Так что неудивительно, что в середине 19 столетия, когда жил Костомаров, процесс русификации был процессом государственным. И неудивительно, что историк, посягнувший на святая святых — величие русского народа, не мог считаться правильным историком.
Но поглядим, что сам Костомаров вкладывал в понятие «двух русских народностей»: есть люди, которые говорят: русская народность, когда они должны были говорить: русские народности. «Оказывается, что русская народность не едина; их две, а кто знает, может быть, их откроется и более, и, тем не менее, они — русские. Мы как будто возвращаемся вспять: выплывают наружу погребенные элементы давно прошедших времен, когда слово Русь имело обширное и тесное значение, когда русский мир составлял цепь самобытных, но внутренне связанных частей; внутренняя жизнь разрывает внешнюю кору; тождество оказывается призрачным.
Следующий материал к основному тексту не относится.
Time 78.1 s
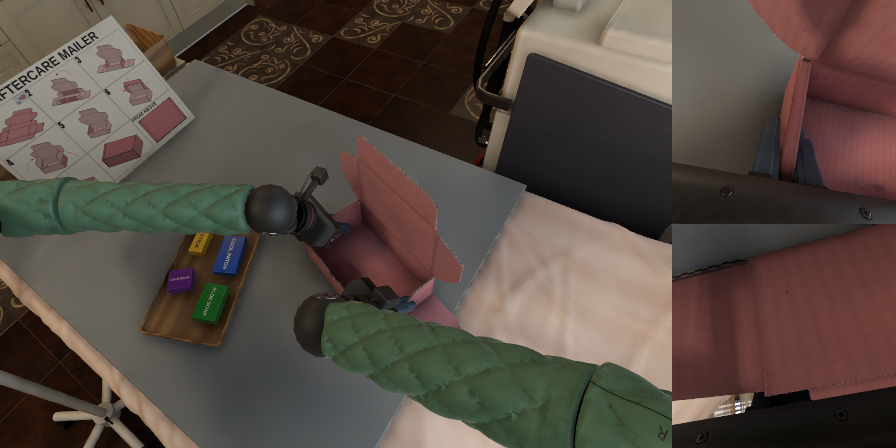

Кроме господствующей во внешнем мире русской народности, является теперь другая, с притязаниями на равные гражданские права в области слова и мысли». Во времена Костомарова насильная русификация уже принесла свои плоды: образованные малороссы стыдились именовать себя украинцами, они предпочитали называться русскими, вот и приходилось историку отправляться в плавание по реке времени, чтобы увидеть то, что лежало за пределами русифицированного общества, — древние черты Древней Руси с ее разными, но не смешавшимися еще по приказу из Москвы родственными славянскими народами — южным и северо-восточным. Он считал, что, чем менее цивилизован народ, переменяющий место проживания, тем больше шансов у него сохранить самобытность, однако, сталкиваясь с соседями более развитыми, эти народы вынуждены налаживать контакты с соседями, перенимая у них то, что было успешнее или нужнее для выживания. В конечном итоге народы перенимают их образ жизни, привычки и даже веру, например, «если бы перевести толпу американских индейцев в Россию, то, при сообщении с русскими, они бы усвоили образ господствующей туземной народности», — говорил историк, вопрос в другом — стали бы они русскими?